Aug. 6—The nation’s economy hasn’t “turned the corner” for the 8.2 million people who remained out of work in July, according to the July unemployment figures released today by the federal Bureau of Labor Statistics (BLS).
While on recent campaign stops, President George W. Bush has claimed the economy “has turned the corner,” yet, the BLS report shows America’s workers still are struggling.
Job creation remains stagnant with just 32,000 new jobs in July, far short of economists’ predictions of 200,000 to 300,000 and the White House promise of 306,000 jobs.
Unemployment remains essentially unchanged at 5.5 percent, compared with 5.6 percent for the past three months.
Some 10.9 percent of African Americans and 6.8 percent of Latinos are out of work, an increase from June.
The economy has lost 1.8 million private-sector jobs since Bush took office.
The average length of unemployment stands at 18.6 weeks. There were 1.7 million long-term unemployed workers in July 2004, up from 660,000 long-term unemployed workers in January 2001.
Long-tenured workers are losing their jobs at the highest rate on record.
Those with jobs are watching their paychecks fall behind the inflation rate.
“Adequate job growth is long overdue and the quality of jobs being created is falling short of what working men and women need to build a future for themselves and their families,” says AFL-CIO President John J. Sweeney.
Job Creation More than 270,000 Short of White House Predictions for Growth
The BLS report says the economy gained just 32,000 jobs last month, far short of the Bush administration’s claims that the president’s 2003 tax cuts for the wealthy—Bush’s so-called “Jobs and Growth” package that took effect in July 2003—would create 5.5 million jobs by the end of 2004 or 306,000 a month. July’s job numbers also fail to meet the more conservative estimates by economists surveyed last month by Reuters and other organizations that 200,000 to 300,000 new jobs would be created in July.
The largest job growth in July occurred in low-paying jobs with few or no benefits, according to the BLS. The 10,000 manufacturing jobs BLS says were gained in July leave the nation with a net loss of 2.7 million manufacturing jobs since Bush took office. Some 1.7 million workers have been out of work for 27 weeks or more, according to the BLS. Another 1.2 million have been unemployed between 15 and 26 weeks. Bush and the Republican-controlled Congress repeatedly have refused to extend unemployment insurance benefits to long-term jobless workers.
Long-Tenured Workers Hard Hit in U.S. Jobs Crisis
In other economic news, tenured workers—those with three or more years on the job with the same employer—are losing their jobs at the highest rate ever recorded, according to the BLS. The Economic Policy Institute report, 2001–2003 Worker Displacement Highest on Record, notes that 6.3 percent of long-tenured workers lost their jobs in that time period, when the average unemployment rate stood at 5.5 percent.

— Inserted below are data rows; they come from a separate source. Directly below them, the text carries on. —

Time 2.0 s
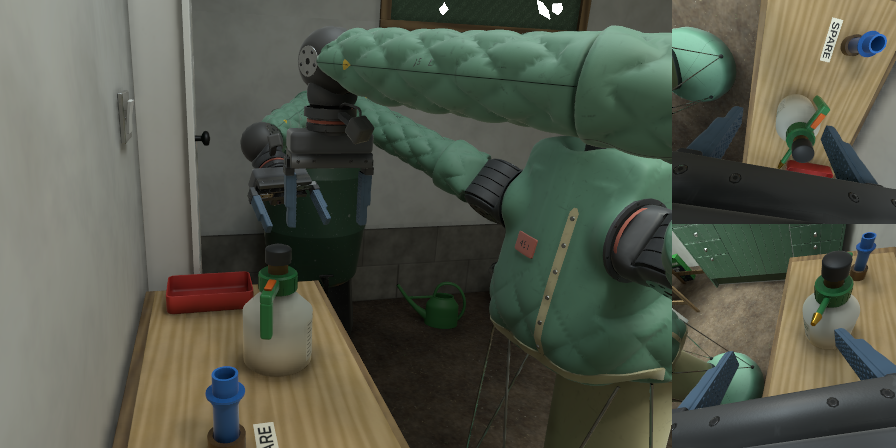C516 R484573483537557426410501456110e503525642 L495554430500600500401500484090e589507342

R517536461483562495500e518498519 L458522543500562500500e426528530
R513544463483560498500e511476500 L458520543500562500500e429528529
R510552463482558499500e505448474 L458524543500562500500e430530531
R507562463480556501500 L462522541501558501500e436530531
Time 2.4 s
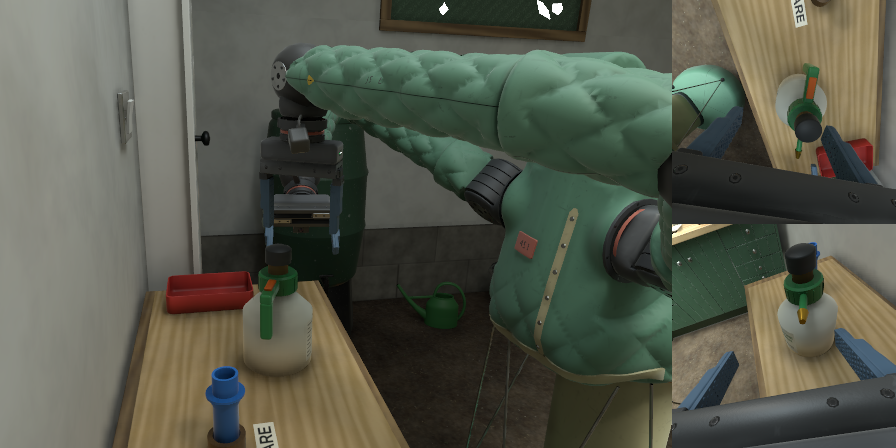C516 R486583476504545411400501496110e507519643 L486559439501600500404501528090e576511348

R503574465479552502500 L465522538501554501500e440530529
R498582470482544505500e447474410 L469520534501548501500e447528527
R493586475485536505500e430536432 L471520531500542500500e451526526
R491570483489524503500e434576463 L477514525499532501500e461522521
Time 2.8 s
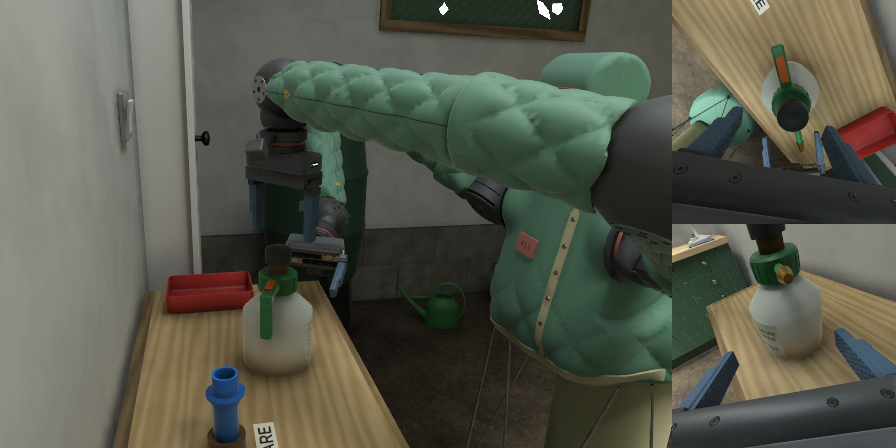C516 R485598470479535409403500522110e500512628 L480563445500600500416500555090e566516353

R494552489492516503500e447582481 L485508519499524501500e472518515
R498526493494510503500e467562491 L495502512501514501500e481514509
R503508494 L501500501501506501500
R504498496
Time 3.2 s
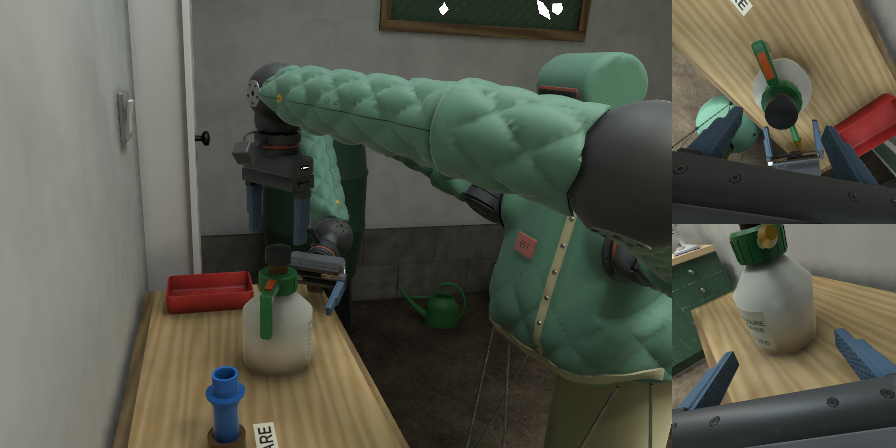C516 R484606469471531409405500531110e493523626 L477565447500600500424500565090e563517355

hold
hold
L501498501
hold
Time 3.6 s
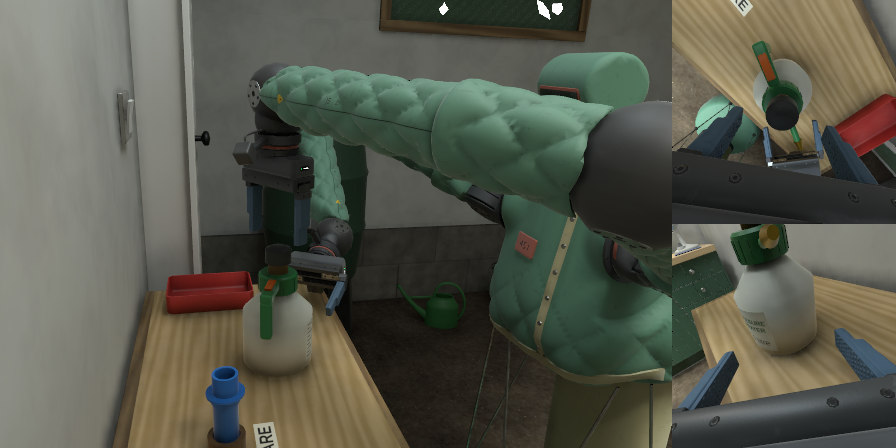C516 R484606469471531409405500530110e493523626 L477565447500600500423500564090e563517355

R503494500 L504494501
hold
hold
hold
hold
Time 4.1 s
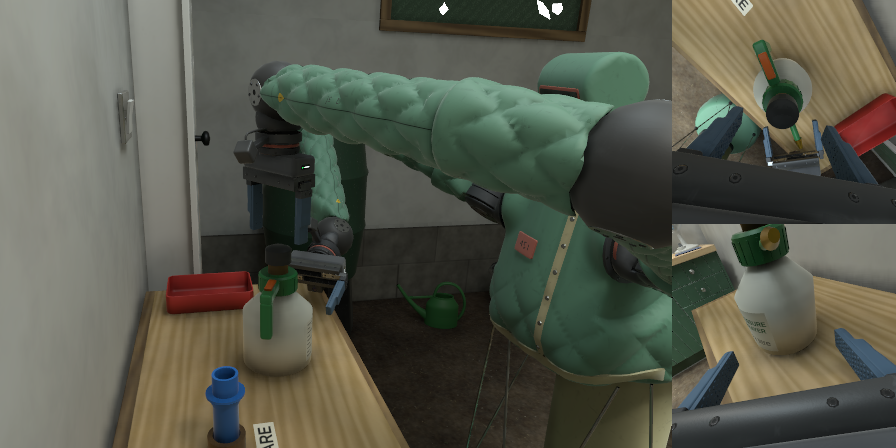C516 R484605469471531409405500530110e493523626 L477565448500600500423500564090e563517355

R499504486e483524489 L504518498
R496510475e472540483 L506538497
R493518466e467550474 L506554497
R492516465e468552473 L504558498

That’s higher than in the past two economic slowdowns, 1981–1983 and 1991–1993, when the unemployment rate stood at 9 percent and 7.1 percent, respectively.
The EPI also reports that during the first two quarters of 2004, U.S. wages and salaries grew at an annual rate of 2.5 percent, the slowest rate ever recorded and three-tenths of a percentage point behind inflation in the second quarter.
Another report from a top management scholar at the Massachusetts Institute of Technology shows a majority of America’s working families have suffered a steady erosion of their wages in the past two decades.